Le gène des maths, Julia Kempe le porte dans son ADN depuis toute petite. Pour cette Berlinoise aux trois nationalités française, allemande et israélienne -, l'héritage familial a été déterminant. Ses parents scientifiques ont largement balisé son terrain de jeux numériques : «Je leur demandais souvent d'imaginer des puzzles mathématiques pour que je puisse les résoudre», se souvient-elle. La méthode marche puisqu'elle rafle tous les concours de logique pendant ses années de collège et lycée, qu'elle passe en ex-RDA.

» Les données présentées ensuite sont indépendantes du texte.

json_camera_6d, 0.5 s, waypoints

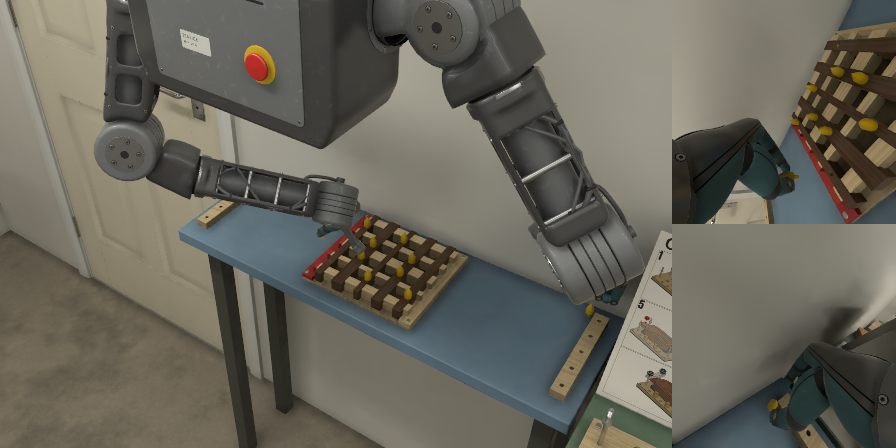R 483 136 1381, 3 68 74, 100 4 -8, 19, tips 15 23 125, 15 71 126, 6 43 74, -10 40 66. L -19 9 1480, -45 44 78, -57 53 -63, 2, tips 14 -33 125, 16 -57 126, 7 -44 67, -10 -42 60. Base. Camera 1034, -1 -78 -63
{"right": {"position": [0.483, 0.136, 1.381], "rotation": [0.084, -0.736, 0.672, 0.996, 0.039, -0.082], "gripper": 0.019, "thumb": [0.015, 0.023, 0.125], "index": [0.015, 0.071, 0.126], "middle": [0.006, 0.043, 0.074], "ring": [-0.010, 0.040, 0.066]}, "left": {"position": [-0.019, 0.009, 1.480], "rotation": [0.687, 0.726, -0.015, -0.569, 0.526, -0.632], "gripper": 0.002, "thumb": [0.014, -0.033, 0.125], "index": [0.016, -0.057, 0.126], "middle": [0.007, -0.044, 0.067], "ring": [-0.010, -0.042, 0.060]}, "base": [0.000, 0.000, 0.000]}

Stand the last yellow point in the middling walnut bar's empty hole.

«Une question de caractère»:
Quoi de plus naturel, avec de telles prédispositions, que de s'engager dans des études de maths et de physique ? Sur les bancs de l'Université de Vienne, en Autriche, elle dit avoir côtoyé «un pays traditionnel où les filles sont moins encouragées à étudier les sciences qu'en France.» Au cours de sa carrière, sa condition de femme ne lui a pourtant jamais porté préjudice. Si les profils féminins ne sont pas légion en sciences, c'est aussi «une question de caractère», insiste-t-elle. «Elles n'osent pas, parce que la recherche a la réputation d'être très prenante, donc difficilement conciliable avec la vie de famille. Mais la science, c'est avant tout de la liberté et du plaisir, les femmes sont faites pour ça !», assure-t-elle. Avec le temps, une chercheuse peut même faire son miel de son statut de femme : «Nous sommes rares, alors on se souvient plus facilement de nous, on nous invite plus souvent aux congrès.»
Sa marotte depuis quinze ans : les calculs quantiques. Elle y a consacré deux thèses, réalisées en quatre ans pour le compte de l'Université Berkeley, aux Etats-Unis et l'école ParisTech. A terme, les algorithmes qu'elle développe pourraient permettre de concevoir les ordinateurs du futur, des machines quantiques très puissantes.
Ses contacts à l'Université de Berkeley lui auraient permis d'envisager une carrière outre-Atlantique, mais Julia Kempe ne fait pas partie de ces chercheurs attirés par l'eldorado américain. Depuis 2001, elle officie au laboratoire informatique d'Orsay, sous la houlette du CNRS, et elle y trouve son compte. Vantant «la grande liberté que cette maison donne aux chercheurs», elle apprécie ses horaires très souples, qui lui permettent de travailler la nuit lorsqu'elle «ne trouve pas d'idées le jour» et une obligation d'enseignement réduite a minima avec seulement trois heures de cours hebdomadaires. Une approche qui n'est pas celle des Etats-Unis, «qui fonctionne plus par objectifs» et où le quota d'heures d'enseignement est plus important. «Moi je voulais du temps pour mes recherches et puis la science fondamentale ne doit pas dépendre de plannings.»
Depuis quelques mois, Julia Kempe a cependant moins les mains libres : «J'attends un enfant pour le mois de septembre», confie-t-elle. Alors la future mère aménage son train de vie, reste un peu plus chez elle, correspond par email au lieu de se déplacer… La trentenaire a bien conscience qu'une naissance peut représenter un obstacle pour une carrière de scientifique : «Je l'ai vu chez des collègues qui ont eu un enfant juste après leur thèse.» Un moment critique selon elle, où le chercheur doit produire beaucoup d'efforts pour faire connaître son travail et gagner la reconnaissance de ses pairs. «Heureusement pour moi, je ne commence pas ma carrière», lâche-t-elle.